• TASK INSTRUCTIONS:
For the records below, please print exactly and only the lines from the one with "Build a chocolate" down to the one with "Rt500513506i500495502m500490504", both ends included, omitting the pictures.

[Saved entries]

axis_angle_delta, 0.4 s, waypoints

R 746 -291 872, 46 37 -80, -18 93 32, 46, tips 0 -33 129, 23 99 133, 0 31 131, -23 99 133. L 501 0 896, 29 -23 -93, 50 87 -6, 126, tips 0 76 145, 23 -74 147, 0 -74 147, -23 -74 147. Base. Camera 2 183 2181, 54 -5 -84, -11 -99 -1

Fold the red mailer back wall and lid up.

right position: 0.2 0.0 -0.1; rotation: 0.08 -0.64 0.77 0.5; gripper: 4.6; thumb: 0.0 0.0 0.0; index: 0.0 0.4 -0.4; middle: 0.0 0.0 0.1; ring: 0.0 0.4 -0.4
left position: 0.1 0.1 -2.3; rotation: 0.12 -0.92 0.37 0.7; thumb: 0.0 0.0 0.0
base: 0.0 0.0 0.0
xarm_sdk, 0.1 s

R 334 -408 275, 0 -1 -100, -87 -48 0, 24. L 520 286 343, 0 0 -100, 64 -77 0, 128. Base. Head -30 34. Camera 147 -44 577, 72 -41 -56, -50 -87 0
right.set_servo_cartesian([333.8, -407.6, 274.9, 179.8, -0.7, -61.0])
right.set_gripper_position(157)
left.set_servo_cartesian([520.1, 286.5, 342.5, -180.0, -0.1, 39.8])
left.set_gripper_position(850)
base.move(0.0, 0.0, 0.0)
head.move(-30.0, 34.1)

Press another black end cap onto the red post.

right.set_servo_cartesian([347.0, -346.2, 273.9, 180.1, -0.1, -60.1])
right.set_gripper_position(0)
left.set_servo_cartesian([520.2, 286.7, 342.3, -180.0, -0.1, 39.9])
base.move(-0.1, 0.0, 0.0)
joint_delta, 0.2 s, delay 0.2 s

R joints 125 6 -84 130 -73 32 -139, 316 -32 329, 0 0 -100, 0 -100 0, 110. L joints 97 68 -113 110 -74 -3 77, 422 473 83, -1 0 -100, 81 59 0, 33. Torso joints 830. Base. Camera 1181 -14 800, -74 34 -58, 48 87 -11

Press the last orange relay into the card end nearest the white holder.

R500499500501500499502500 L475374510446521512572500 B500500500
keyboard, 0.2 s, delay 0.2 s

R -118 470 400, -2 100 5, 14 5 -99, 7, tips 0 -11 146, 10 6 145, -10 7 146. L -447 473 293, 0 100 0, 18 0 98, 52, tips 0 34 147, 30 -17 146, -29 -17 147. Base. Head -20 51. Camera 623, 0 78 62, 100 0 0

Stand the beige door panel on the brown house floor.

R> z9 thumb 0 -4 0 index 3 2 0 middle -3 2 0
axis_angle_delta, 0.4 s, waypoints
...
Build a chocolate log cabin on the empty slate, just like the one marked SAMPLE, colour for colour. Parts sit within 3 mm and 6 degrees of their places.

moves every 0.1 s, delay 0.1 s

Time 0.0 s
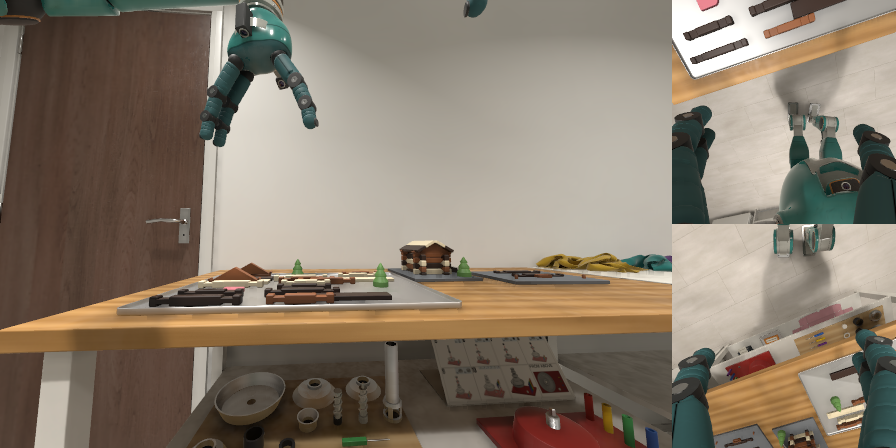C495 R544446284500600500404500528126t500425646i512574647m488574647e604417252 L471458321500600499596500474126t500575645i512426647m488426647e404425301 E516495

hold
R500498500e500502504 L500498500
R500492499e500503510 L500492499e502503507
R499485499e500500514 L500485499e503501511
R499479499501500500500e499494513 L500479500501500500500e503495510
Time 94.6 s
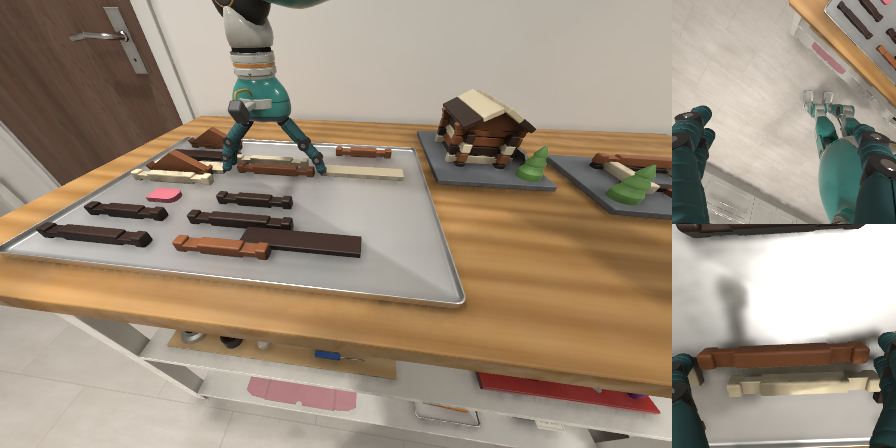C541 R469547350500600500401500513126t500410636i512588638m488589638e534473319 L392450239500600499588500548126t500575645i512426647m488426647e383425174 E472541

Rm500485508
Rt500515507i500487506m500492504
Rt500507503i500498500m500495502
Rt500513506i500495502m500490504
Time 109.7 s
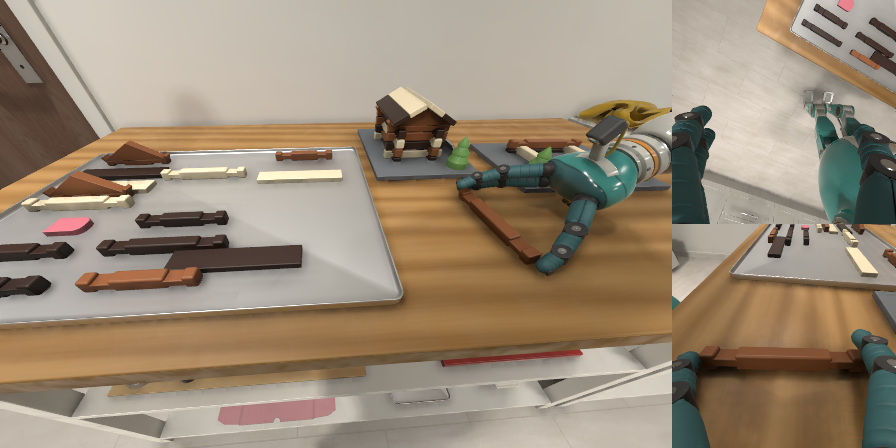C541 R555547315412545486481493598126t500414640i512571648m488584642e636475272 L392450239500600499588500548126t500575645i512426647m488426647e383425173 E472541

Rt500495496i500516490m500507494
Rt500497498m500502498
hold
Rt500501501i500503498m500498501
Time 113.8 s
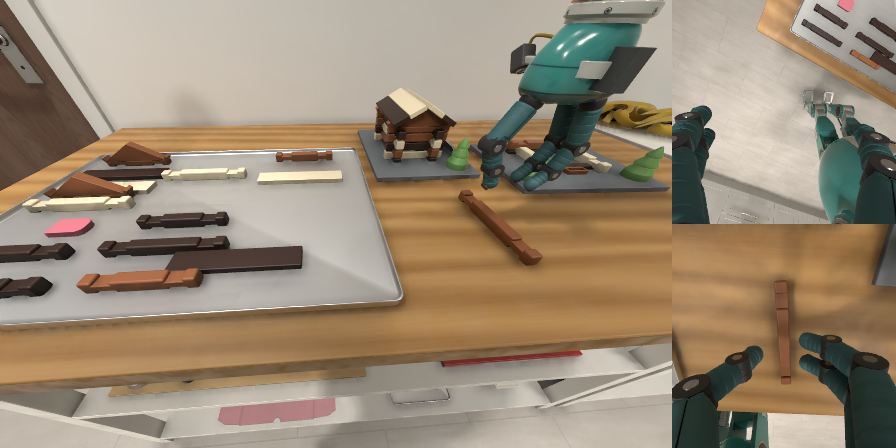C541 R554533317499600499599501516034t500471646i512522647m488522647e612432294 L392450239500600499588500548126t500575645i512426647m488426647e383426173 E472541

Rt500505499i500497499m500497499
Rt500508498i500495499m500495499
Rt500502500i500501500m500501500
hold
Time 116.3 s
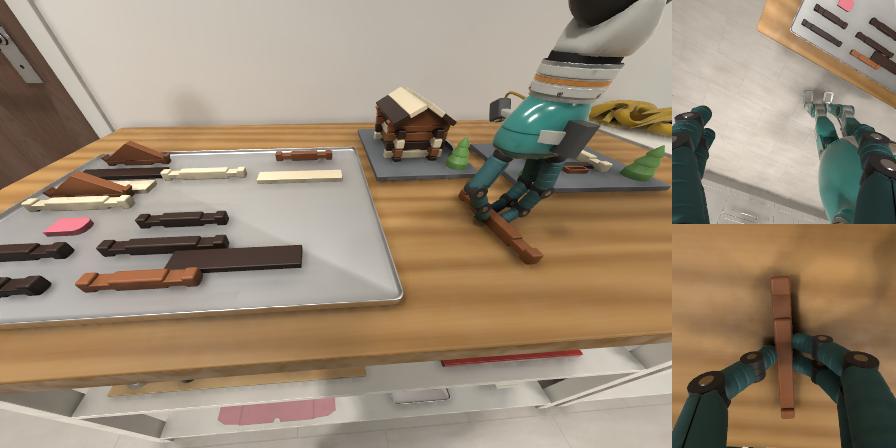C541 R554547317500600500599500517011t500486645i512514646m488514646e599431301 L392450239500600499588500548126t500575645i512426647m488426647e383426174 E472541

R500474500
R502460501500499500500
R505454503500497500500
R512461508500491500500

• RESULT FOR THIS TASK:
Build a chocolate log cabin on the empty slate, just like the one marked SAMPLE, colour for colour. Parts sit within 3 mm and 6 degrees of their places.

moves every 0.1 s, delay 0.1 s

Time 0.0 s
C495 R544446284500600500404500528126t500425646i512574647m488574647e604417252 L471458321500600499596500474126t500575645i512426647m488426647e404425301 E516495

hold
R500498500e500502504 L500498500
R500492499e500503510 L500492499e502503507
R499485499e500500514 L500485499e503501511
R499479499501500500500e499494513 L500479500501500500500e503495510
Time 94.6 s
C541 R469547350500600500401500513126t500410636i512588638m488589638e534473319 L392450239500600499588500548126t500575645i512426647m488426647e383425174 E472541

Rm500485508
Rt500515507i500487506m500492504
Rt500507503i500498500m500495502
Rt500513506i500495502m500490504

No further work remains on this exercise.